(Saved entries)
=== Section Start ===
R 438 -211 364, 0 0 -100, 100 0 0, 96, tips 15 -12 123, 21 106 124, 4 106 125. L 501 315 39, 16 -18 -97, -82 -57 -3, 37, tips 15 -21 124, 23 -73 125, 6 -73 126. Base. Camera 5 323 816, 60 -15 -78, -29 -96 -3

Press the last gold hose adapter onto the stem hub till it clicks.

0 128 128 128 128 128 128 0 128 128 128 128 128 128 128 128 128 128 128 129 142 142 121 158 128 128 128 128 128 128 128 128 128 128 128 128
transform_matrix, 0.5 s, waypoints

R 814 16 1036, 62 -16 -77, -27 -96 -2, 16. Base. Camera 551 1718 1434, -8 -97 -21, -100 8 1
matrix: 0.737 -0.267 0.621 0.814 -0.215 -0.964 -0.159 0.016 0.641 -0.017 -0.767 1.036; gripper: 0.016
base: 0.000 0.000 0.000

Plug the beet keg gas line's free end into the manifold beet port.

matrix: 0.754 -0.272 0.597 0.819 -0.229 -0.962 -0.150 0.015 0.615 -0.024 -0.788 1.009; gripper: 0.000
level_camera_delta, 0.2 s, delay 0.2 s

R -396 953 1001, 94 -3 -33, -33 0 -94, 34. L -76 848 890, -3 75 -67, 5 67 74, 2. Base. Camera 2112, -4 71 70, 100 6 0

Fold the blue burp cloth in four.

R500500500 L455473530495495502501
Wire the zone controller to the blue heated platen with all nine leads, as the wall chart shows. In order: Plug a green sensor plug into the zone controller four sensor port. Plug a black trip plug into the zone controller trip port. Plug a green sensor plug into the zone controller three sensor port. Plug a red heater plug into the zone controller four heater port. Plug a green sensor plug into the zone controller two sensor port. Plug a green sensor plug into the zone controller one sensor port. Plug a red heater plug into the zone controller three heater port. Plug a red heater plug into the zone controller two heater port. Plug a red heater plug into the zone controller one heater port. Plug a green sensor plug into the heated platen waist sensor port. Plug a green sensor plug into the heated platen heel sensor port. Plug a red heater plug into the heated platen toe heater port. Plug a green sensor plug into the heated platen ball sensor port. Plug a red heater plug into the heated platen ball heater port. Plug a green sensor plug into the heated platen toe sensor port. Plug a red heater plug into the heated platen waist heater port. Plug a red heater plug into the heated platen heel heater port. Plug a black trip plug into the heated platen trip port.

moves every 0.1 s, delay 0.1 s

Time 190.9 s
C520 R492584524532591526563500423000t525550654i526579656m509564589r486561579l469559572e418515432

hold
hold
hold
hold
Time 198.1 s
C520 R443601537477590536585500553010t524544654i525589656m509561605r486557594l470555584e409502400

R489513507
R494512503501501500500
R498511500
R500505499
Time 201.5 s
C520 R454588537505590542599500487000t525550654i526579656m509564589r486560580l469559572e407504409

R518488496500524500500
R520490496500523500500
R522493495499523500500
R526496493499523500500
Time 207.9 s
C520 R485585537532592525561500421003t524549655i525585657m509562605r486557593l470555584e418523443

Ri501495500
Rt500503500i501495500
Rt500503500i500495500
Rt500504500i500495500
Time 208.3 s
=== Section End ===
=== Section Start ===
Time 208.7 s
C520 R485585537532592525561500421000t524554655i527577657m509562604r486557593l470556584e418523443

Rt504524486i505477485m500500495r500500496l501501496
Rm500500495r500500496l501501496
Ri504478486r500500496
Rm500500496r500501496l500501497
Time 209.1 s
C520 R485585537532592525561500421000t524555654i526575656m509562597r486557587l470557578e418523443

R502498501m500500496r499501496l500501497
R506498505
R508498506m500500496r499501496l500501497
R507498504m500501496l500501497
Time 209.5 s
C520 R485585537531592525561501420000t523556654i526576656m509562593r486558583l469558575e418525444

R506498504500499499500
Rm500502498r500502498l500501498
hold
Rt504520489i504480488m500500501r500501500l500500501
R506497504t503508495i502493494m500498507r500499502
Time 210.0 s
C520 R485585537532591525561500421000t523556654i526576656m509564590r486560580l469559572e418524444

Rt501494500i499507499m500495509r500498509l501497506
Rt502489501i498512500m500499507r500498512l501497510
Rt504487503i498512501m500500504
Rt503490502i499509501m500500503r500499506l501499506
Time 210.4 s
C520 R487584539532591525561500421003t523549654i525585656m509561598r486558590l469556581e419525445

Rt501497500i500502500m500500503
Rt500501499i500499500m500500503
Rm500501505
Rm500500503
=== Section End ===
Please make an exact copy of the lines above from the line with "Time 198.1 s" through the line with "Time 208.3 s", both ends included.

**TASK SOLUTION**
Time 198.1 s
C520 R443601537477590536585500553010t524544654i525589656m509561605r486557594l470555584e409502400

R489513507
R494512503501501500500
R498511500
R500505499
Time 201.5 s
C520 R454588537505590542599500487000t525550654i526579656m509564589r486560580l469559572e407504409

R518488496500524500500
R520490496500523500500
R522493495499523500500
R526496493499523500500
Time 207.9 s
C520 R485585537532592525561500421003t524549655i525585657m509562605r486557593l470555584e418523443

Ri501495500
Rt500503500i501495500
Rt500503500i500495500
Rt500504500i500495500
Time 208.3 s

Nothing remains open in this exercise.